Standley has shown that manual light myofascial treatment was anti-inflammatory and Yang et al. (2005) suggested that repetitive, small magnitude stretching was anti-inflammatory, while large magnitude stretching was proinflammatory.

More researches are needed to determine the numerous effects of manual loading, but just as motion and exercise are related to homeostasis, it is now evident that manual loading leads to positive healing results.

It is established that using acute exercise such as 1 hour of knee extension against resistance to fatigue, the collagen synthesis rate remained elevated for at least 2–3 days. Whether it was a single loading bout or a long-term habitual loading, they produced a noticeably high collagen synthesis response (Langberg et al. 1999).

How IASTM Works - Stimulating Nervous System

The effects we observe when applying IASTM is also a result of the stimulation of the patient's nervous system. Slow stroking of the back inhibits the Gamma motor system, producing a reduction in muscle tone, and the stimulation of the mechanoreceptors produces a reflex response that lowers overall muscle tone leading to a whole body and local area relaxation.

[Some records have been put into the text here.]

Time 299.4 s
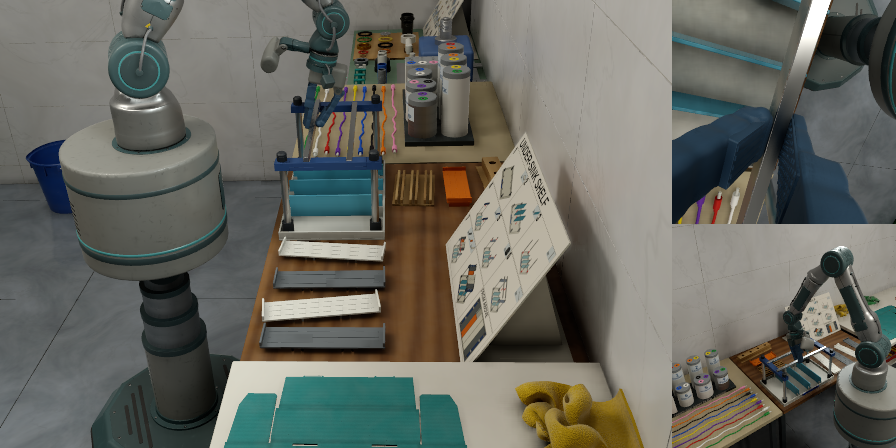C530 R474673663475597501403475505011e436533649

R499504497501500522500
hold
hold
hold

Understanding Alpha and Gamma motor systems [video]

As a sidenote, a steel tool is not a must to treat these lesions to get this effect. The skin and underlying fascia are profoundly innervated with sensory nerves. Fascia has been found to contain up to 10 times as many mechanoreceptors as muscles. This may explain the fascia's role in motor function recovery.


Schleip, a modern researcher of fascia, found that tissues failed to respond normally once the neural connection was compromised. A body needs a fully functional nervous system for the optimal function.

IASTM and Fascia [video]

This plays an important role in explanation how bodywork and IASTM works.